My early 20s were a time fraught with experimentation of practically any sort you’d care to imagine. Some of those early alchemical attempts “took”, becoming part of my fiber to this day, some not at all, and some “took” in ways they shouldn’t have. Of the former, a video store (VHS, natch) rental of Alejandro Jodorowsky’s first English-language film, Santa Sangre, resulted in that uncomfortable yet strangely titillating sensation of someone dipping their fingertips into the edges of your mind, toying, testing.

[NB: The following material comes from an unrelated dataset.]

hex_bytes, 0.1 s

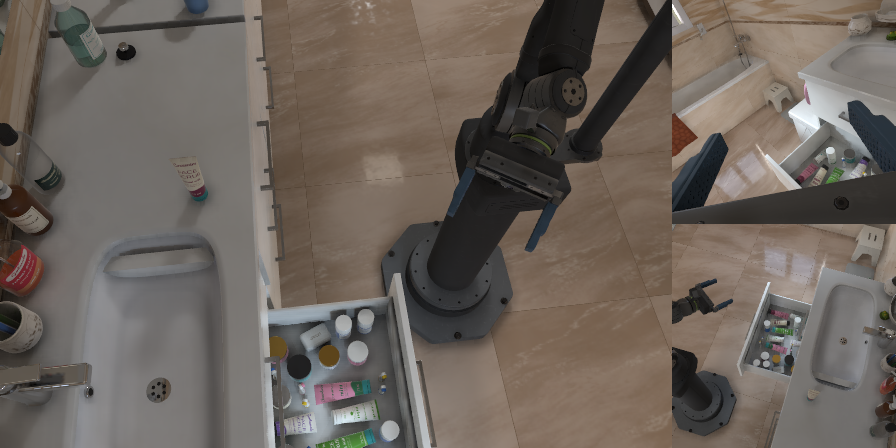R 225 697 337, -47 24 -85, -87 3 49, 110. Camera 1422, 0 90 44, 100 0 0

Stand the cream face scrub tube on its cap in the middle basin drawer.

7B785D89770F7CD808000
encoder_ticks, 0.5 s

While backtracking through Jodorowsky’s previous works, I came upon 1973’s The Holy Mountain, which was the equivalent of that same hand in an acid-soaked glove, fist-fucking your brain while it was still inside your skull.

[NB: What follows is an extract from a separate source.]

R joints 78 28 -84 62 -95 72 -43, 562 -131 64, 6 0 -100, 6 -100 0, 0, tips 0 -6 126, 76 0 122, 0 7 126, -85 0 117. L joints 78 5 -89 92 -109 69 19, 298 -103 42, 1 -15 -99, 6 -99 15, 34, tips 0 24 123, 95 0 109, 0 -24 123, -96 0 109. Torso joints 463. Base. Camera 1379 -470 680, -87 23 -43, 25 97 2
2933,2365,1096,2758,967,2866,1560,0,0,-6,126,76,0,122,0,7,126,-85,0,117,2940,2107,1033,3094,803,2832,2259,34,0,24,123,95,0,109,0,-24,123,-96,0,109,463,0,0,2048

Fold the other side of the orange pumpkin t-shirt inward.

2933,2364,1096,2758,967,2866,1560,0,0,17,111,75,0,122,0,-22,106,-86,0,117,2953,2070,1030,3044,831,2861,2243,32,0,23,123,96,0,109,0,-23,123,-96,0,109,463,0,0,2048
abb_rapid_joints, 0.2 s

All to say, that’s what ORPHAN DONOR’s Unraveled is to last year’s Old Patterns. While the debut was deserving of the cursory few listens, SECRET CUTTER drummer Jared Stimpfl was apparently knee deep into what would become his second under the ORPHAN DONOR moniker. And it’s a good thing he was, too, as the emotional tumor given a passing glance in the first is lanced like a boil, a cyst, a mental hemorrhoid, excised and put on display in musical/vocal form.

Joined again by Chris Pandolfo of CLOUDS COLLIDE on vocals, ‘Pendelum Grip’ has a bit of the much underrated SOFY MAJOR in its disjointed fragility, Stimpfl’s main instrument clearly in the fore, lending an almost martial air to the proceedings, albeit at Mach 4. ‘Forever Unseen’ flirts with post-core, KEELHAUL and KYLESA being sonic reference points, while the title track invites THE LOCUST over for a visit in its frantic panic-attack level spazz-out.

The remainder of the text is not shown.